Article Preview
TopIntroduction
All organizations must deal with evolving content. Organizational policies may be revised at least once a year. Other operational documents may be updated several times a year. As an example, Google updated its privacy policies twice during 2016 and 4 times during 2015, and Netflix’s privacy policy was also updated twice in 2016 whereas Twitter seems to update its privacy policy once a year. The evolving content may pose a problem for the consumers of the content that are trying to keep abreast with the changes. In fact most internet users have little knowledge about how their online information can be exploited (Turow, et al., 2005). A study by (McDonald, and Cranor 2008) estimates that it would cost around 365 billion dollars per year in lost productivity if users were to read all privacy policies of all websites they visit and the cost only worsens as these documents evolve quickly. Content evolution is also common in news organization where a news articles about an event are published over days or months. The earlier content in a new story may be evolved to include new facts as they become available.
Many organizations provide tools to users to search and extract relevant content from their intranets. However, identifying specific changes in content can be tedious. Temporal analysis of documents (Han, 2000 and Allan, 2002) based on the date of publication is a common way to analyze and track the changing content in time-stamped document sets. Temporal analyses of document sets have proven useful in tracking of topics over time, finding hot topics and bursty topics, finding temporal correlations among document sets, etc. All these systems are aimed at finding content or time periods that are interesting to the consumers of the time-stamped document sets.
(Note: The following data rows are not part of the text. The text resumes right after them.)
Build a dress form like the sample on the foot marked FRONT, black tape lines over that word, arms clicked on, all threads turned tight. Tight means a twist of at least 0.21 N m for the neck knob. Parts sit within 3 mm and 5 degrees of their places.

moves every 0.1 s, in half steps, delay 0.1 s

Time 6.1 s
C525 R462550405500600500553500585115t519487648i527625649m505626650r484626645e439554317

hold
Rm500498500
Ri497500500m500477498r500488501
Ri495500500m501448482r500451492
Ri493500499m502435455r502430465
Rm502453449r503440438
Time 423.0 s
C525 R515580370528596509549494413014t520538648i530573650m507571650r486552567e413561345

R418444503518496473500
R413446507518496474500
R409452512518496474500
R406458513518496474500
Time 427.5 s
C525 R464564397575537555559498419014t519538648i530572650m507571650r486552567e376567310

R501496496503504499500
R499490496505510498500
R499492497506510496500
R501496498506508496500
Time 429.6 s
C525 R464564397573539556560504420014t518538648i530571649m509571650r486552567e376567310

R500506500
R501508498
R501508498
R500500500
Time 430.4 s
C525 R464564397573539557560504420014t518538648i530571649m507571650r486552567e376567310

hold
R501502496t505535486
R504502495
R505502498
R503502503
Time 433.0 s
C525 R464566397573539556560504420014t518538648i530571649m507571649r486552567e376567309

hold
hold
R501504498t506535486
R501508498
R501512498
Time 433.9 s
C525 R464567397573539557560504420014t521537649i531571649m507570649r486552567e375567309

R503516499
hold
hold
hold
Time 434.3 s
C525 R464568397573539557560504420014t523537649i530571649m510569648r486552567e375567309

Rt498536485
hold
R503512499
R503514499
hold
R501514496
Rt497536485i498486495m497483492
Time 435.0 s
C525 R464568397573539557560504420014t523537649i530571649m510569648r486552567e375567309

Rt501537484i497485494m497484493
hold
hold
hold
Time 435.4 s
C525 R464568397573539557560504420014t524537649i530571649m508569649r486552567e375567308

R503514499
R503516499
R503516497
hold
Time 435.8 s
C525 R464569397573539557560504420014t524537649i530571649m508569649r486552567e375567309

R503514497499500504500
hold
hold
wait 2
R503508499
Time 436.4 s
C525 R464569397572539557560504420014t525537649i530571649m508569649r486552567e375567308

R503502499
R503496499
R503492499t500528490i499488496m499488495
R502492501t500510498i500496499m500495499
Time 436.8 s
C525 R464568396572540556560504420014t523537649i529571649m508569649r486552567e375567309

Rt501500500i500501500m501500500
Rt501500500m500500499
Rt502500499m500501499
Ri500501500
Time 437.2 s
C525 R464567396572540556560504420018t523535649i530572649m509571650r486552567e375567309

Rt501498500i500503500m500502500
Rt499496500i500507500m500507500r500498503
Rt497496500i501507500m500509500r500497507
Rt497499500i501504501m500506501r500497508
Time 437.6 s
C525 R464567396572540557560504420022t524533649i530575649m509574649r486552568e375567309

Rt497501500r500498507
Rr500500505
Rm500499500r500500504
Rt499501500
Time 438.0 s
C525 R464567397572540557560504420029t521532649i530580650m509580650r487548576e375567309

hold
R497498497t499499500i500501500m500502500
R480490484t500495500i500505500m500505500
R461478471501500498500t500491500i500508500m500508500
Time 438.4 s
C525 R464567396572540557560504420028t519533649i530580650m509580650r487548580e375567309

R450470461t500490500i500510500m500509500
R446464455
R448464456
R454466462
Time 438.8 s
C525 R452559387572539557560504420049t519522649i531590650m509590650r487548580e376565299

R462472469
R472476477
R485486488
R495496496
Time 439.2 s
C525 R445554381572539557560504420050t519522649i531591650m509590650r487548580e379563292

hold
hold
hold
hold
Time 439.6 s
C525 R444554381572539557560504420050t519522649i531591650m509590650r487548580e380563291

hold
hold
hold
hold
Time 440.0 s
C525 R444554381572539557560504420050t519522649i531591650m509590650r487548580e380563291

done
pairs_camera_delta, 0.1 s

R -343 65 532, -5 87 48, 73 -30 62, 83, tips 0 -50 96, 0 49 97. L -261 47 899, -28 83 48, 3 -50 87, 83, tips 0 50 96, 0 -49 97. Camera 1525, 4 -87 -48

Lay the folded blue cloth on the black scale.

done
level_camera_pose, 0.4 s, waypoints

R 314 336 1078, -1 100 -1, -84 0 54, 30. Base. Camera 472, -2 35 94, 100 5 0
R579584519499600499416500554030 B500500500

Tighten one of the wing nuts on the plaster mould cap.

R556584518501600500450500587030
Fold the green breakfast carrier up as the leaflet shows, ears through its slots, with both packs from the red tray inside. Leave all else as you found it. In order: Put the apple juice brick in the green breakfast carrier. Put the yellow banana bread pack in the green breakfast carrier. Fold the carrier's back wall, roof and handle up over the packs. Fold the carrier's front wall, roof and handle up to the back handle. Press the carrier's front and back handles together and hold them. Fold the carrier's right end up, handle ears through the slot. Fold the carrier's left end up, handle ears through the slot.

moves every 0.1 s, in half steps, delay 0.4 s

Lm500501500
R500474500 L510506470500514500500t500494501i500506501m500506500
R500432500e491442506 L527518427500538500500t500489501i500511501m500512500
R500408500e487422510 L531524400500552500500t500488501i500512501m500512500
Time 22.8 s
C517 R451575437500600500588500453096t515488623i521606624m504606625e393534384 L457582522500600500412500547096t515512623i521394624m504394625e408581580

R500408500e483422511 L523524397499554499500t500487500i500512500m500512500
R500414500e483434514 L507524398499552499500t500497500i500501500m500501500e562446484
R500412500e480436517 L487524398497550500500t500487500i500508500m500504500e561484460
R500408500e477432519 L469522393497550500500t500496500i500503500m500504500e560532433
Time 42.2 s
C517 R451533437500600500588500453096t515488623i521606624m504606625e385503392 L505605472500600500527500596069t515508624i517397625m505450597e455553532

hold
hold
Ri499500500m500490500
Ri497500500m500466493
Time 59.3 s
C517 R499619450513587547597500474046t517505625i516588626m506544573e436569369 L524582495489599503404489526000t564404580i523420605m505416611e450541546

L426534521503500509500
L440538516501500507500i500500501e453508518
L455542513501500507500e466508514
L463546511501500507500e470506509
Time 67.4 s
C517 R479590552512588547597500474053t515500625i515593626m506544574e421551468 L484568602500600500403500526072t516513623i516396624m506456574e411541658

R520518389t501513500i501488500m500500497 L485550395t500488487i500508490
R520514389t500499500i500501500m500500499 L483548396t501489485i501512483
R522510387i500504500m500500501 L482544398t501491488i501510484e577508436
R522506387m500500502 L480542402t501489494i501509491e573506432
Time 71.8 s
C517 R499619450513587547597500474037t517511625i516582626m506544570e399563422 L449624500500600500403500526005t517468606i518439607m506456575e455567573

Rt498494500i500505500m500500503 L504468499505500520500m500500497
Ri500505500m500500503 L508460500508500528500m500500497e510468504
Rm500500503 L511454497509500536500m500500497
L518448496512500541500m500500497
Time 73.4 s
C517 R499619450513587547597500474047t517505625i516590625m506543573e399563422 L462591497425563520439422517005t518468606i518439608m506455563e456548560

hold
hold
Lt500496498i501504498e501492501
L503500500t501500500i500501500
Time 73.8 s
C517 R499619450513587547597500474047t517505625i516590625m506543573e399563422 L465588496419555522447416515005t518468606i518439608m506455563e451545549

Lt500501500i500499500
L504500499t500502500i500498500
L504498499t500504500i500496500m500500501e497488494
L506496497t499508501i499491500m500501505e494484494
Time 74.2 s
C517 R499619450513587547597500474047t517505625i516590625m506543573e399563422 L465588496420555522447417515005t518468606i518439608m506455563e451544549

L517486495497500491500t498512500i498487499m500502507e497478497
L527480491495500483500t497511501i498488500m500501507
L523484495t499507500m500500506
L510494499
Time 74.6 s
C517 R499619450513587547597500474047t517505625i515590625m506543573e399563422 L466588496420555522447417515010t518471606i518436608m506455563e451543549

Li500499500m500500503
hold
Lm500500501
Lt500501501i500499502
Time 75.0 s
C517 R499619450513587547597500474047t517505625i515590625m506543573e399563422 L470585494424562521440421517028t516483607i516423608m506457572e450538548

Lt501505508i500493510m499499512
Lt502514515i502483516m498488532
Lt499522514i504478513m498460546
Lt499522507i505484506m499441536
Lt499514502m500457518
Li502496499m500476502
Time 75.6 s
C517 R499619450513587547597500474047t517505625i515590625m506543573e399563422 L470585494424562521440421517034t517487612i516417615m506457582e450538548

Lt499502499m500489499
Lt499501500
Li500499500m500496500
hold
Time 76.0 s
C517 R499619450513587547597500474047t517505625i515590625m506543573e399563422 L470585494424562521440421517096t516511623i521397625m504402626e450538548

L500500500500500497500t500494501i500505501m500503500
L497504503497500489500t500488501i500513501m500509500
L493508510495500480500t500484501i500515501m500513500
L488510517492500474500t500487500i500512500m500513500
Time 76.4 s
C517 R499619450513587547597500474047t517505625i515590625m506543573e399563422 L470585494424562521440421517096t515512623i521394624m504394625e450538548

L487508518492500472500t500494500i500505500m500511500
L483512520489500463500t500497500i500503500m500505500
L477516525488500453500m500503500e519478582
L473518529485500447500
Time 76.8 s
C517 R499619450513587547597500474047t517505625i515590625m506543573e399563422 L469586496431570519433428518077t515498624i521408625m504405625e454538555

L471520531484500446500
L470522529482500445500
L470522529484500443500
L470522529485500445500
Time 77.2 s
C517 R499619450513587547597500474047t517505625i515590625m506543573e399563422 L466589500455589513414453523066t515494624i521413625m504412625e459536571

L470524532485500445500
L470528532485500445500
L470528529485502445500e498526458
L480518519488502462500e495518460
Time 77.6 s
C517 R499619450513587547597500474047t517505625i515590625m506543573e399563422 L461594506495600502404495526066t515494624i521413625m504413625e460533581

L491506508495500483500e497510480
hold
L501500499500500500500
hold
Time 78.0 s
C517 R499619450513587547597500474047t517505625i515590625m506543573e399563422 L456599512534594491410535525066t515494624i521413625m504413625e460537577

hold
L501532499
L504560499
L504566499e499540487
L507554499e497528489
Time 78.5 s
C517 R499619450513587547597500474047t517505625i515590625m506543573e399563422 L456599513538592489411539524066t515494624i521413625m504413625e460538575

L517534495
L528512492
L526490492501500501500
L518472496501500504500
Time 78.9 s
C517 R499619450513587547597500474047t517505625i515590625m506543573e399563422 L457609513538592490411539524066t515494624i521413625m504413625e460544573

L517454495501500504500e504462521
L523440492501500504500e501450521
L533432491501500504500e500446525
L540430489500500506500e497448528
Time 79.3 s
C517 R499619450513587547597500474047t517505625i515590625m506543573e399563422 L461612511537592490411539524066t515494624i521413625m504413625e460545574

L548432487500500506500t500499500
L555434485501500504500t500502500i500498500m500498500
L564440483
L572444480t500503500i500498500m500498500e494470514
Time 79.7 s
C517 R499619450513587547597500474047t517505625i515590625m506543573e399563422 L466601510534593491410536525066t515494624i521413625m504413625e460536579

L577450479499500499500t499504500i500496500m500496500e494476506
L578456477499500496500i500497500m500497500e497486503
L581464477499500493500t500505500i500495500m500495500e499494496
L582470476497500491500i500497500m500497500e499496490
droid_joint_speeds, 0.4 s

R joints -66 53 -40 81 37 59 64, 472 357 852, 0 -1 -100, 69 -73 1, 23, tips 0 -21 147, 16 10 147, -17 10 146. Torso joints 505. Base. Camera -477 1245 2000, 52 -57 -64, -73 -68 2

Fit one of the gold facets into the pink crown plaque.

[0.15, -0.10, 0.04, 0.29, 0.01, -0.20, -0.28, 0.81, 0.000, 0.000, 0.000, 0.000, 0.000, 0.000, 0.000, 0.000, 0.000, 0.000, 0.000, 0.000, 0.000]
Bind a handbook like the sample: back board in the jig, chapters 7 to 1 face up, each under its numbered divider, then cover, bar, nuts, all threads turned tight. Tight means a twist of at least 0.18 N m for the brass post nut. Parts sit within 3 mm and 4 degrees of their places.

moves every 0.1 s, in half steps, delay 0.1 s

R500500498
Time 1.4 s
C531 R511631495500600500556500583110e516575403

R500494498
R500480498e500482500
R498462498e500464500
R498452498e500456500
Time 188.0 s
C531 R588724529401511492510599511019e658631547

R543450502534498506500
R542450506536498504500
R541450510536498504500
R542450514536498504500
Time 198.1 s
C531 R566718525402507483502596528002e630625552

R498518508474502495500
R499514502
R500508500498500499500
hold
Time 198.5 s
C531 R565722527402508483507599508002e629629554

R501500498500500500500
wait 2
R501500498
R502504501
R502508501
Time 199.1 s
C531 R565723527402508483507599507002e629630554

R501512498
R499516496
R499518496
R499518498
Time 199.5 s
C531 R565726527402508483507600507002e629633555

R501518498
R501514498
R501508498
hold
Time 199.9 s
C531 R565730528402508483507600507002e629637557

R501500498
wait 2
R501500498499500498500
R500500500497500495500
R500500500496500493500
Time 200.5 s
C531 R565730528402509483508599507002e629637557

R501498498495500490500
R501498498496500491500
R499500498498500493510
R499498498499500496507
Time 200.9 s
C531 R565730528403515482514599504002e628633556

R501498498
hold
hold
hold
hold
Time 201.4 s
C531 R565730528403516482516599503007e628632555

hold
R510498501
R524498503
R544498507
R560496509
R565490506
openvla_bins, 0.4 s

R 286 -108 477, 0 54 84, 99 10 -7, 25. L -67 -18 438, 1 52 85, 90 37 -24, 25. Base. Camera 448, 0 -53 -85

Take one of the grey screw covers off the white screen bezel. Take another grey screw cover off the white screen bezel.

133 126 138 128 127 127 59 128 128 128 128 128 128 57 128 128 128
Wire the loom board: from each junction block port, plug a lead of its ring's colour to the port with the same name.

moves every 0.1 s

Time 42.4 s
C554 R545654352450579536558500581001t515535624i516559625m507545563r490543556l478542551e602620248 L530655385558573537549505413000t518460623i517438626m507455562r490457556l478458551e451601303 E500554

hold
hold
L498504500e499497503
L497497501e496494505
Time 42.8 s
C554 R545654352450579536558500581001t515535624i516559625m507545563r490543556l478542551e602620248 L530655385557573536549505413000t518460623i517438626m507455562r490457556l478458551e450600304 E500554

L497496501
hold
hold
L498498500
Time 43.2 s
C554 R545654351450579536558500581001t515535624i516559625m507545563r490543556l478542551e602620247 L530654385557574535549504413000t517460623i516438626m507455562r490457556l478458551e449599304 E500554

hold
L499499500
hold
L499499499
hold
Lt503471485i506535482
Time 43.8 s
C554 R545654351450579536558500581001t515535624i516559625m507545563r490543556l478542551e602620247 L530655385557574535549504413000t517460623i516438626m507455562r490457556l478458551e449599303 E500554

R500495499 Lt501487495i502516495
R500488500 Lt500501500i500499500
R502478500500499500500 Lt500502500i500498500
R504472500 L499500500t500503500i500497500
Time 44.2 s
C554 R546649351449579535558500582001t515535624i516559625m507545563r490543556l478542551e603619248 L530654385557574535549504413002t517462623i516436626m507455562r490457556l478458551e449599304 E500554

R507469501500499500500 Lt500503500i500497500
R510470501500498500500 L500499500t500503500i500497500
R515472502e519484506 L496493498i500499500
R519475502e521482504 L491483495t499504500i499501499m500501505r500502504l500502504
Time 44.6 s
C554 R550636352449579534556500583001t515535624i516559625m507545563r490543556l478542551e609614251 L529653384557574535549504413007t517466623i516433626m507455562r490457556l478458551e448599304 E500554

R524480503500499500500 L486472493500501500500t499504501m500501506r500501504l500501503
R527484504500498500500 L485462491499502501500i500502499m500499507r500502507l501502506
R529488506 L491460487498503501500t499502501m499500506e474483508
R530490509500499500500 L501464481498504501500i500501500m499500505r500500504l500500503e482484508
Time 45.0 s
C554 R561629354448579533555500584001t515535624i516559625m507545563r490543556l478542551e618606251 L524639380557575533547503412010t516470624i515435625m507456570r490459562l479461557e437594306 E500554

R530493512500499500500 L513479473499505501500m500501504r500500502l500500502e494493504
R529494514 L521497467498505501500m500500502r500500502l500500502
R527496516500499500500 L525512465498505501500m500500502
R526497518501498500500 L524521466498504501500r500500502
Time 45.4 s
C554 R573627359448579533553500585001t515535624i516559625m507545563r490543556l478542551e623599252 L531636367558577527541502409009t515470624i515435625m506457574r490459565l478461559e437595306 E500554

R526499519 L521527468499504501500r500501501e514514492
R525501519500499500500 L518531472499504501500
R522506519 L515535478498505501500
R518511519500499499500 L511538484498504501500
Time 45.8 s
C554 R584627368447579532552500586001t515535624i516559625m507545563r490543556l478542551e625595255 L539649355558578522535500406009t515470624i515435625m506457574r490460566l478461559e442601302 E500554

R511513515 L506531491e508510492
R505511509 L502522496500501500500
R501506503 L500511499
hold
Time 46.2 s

The temporal analysis methods may not be applicable in cases where contents of a document were changed to create the next revision or version where the users may be interested identifying how much content change occurred and what parts of the content might have undergone the change. In this paper, we propose a novel approach for identifying and measuring evolutionary change in time-stamped document sets. Our approach processes the document set D into two subsets – Dp, published before some time point (date) T and Dc, published after T, and measures the evolution of content between the two.
To identify content evolution, we first extract topics latent in the document sets, and compute how many topics occurring in Dp also occur in Dc. We use two similarity metrics – vector similarity and context similarity to identify topics that are similar in both the subsets. We then use topic similarity to identify next versions, previous versions of topics, dormant topics, and emerging topics, as well as evolutionary change.
The proposed approach is unique in that it first computes a higher-level (or summarized) representation of two document sets and then compares the higher-level representations to compute similarities/differences. Latent dirichlet allocation (Blei, et al., 2003, Steyvers and Griffiths, 2007, Blei, 2012) is an ideal method for generating a higher-level representation of a document set since it finds latent information from the document set. LDA represents each document in the given document set as a mixture of topics and each topic as a mixture of words. Given a document set, LDA extracts a probability distribution over words for each topic, and a probability distribution over topics for each document. Set of topics obtained from each document set are then compared to identify evolutionary change.